Definition of Bonds
Bonds payable are a form of long-term debt, which include a formal agreement to pay interest semiannually and the principal amount at maturity. The interest is an expense that reduces the corporation's earnings and its taxable income.
Definition of Stock
Shares of common stock are ownership interests in a corporation. There is no promise to pay dividends nor is there a maturity date. The dividends (if any are paid) do not reduce earnings nor do they reduce the corporation's taxable income.
Advantages of Issuing Bonds Instead of Stock
There are several advantages of issuing bonds (or other debt) instead of issuing shares of common stock:
- Interest on bonds and other debt is deductible on the corporation's income tax return while the dividends on common stock are not deductible on the income tax return.
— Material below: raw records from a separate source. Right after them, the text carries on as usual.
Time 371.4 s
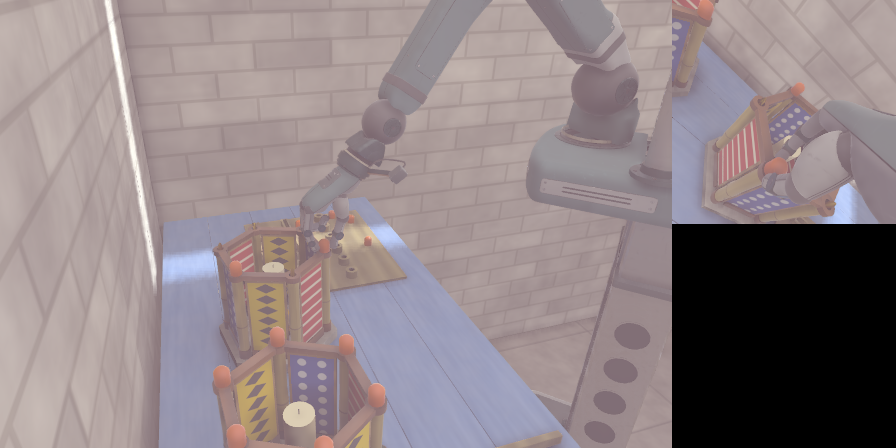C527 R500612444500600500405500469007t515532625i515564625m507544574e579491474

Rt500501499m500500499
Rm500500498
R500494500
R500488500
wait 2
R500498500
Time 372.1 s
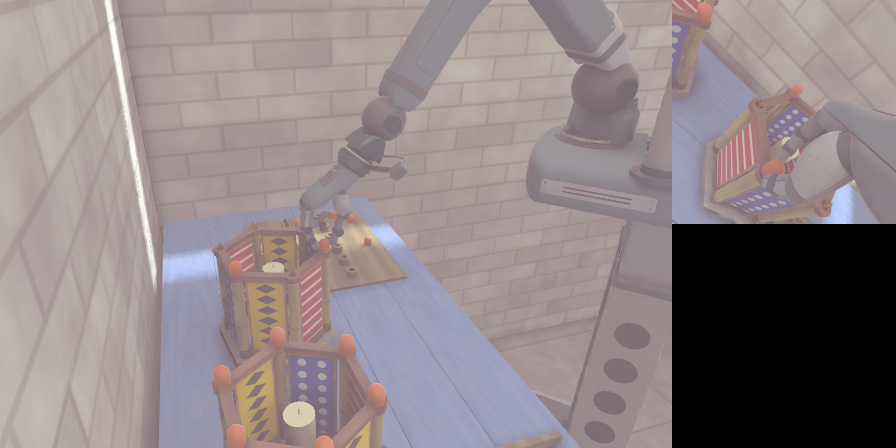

Hence, if a corporation's incremental federal and state income tax rate is 30%, bond interest payments of $40,000 will reduce the income tax payments by $12,000 (30% of the $40,000 reduction in taxable income). If the bond interest rate is 6%, the after-tax interest cost is 4.2% [6% minus 1.8% (30% of 6%)].
- Since bonds are a form of debt, the existing stockholders' ownership interest in the corporation will not be diluted. Therefore, the future gains from use of the bond proceeds (minus the bond interest payments) will flow to the stockholders. This is related to the concept of leverage or trading on equity.